Where the data subject objects to processing for direct marketing purposes, the personal data shall no longer be processed for such purposes.

In the context of the use of information society services, the data subject may exercise his or her right to object by automated means using technical specifications.

Where personal data are processed for scientific or historical research purposes or statistical purposes pursuant to paragraph 3 point 4 of the Point 2.2. - Right to erasure (“Right to be forgotten”), the data subject, on grounds relating to his or her particular situation, shall have the right to object to processing of personal data concerning him or her, unless the processing is necessary for the performance of a task carried out for reasons of public interest.

 

Section 1.7. Compliance with the Principles of the EU-U.S. Privacy Shield Framework and General Data Protection Regulation 

Postmarc conducts effective privacy protection which includes robust mechanisms for assuring compliance with the Principles of the EU-U.S. Privacy Shield Framework in a way that is consistent with EU law and Regulation (EU) 2016/679 of the European Parliament and of the Council of 27 April 2016 on the protection of natural persons with regard to the processing of personal data and on the free movement of such data, and repealing Directive 95/46/EC (General Data Protection Regulation).

By using our Service, you are acknowledging that you have read all regulation listed above.

Postmarc collects only personal data necessary for maintenance of the Service which has been demanded by its users.
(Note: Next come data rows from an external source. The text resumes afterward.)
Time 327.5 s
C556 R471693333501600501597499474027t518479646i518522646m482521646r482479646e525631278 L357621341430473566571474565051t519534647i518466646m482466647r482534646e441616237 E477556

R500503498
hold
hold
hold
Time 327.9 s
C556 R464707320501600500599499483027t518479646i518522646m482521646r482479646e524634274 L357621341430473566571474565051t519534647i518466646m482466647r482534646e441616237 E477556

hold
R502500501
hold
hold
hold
Section 1.8. Indemnification, Severability and Changes to the Terms of Service

Point 1.1. – Indemnification

You agree to indemnify, defend and hold harmless Postmarc and our parent, subsidiaries, affiliates, partners, officers, directors, agents, contractors, licensors, service providers, subcontractors, suppliers, interns and employees, harmless from any claim or demand, including reasonable attorneys’ fees, made by any third-party due to or arising out of your breach of this Privacy Policy or the documents they incorporate by reference, or your violation of any law or the rights of a third-party.

Point 1.2. Severability

In the event that any provision of the Privacy Service is determined to be unlawful, void or unenforceable, such provision shall nonetheless be enforceable to the fullest extent permitted by applicable law, and the unenforceable portion shall be deemed to be severed from the Privacy Policy, such determination shall not affect the validity and enforceability of any other remaining provisions.
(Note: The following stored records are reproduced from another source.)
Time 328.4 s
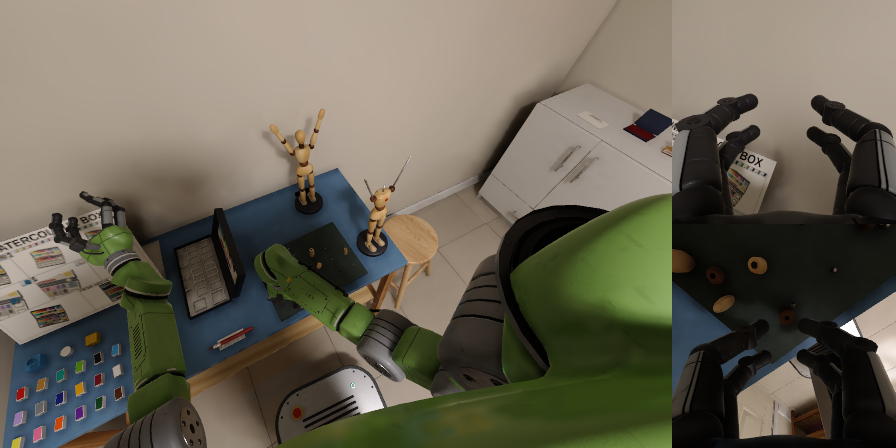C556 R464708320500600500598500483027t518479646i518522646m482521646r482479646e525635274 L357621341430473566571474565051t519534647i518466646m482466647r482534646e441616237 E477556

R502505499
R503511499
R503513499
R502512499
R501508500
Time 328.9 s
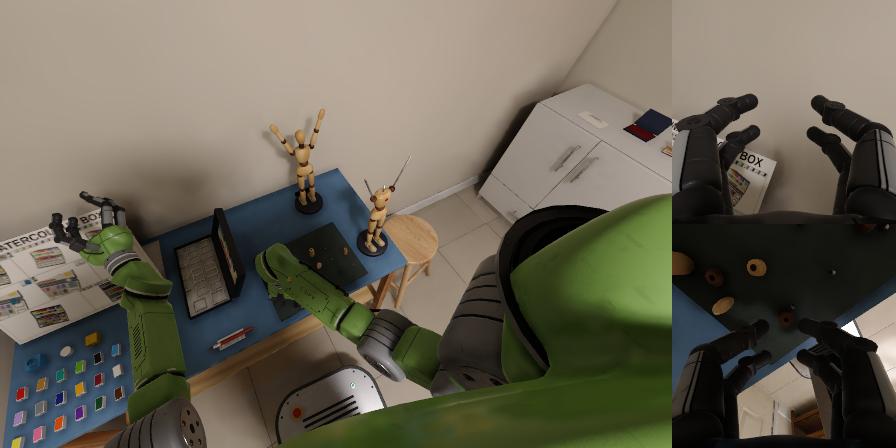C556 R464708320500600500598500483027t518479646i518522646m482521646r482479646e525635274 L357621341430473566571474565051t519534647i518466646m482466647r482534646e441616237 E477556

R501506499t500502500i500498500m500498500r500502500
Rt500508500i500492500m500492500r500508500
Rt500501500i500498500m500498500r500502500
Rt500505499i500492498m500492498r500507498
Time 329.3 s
Point 1.3. Changes to the Privacy Policy

Postmarc reserves the right to change its Privacy Policy at any time. You will only be notified either by email to your registered email address or by prominent posting on the Sites. It is your responsibility to make sure that you agree with the new Privacy Policy, whenever changes have been announced. Changes to the Privacy Policy will be effective 48 hours after the notice has been posted on the Service. If you do not agree with the Privacy Policy, do not use our Service.”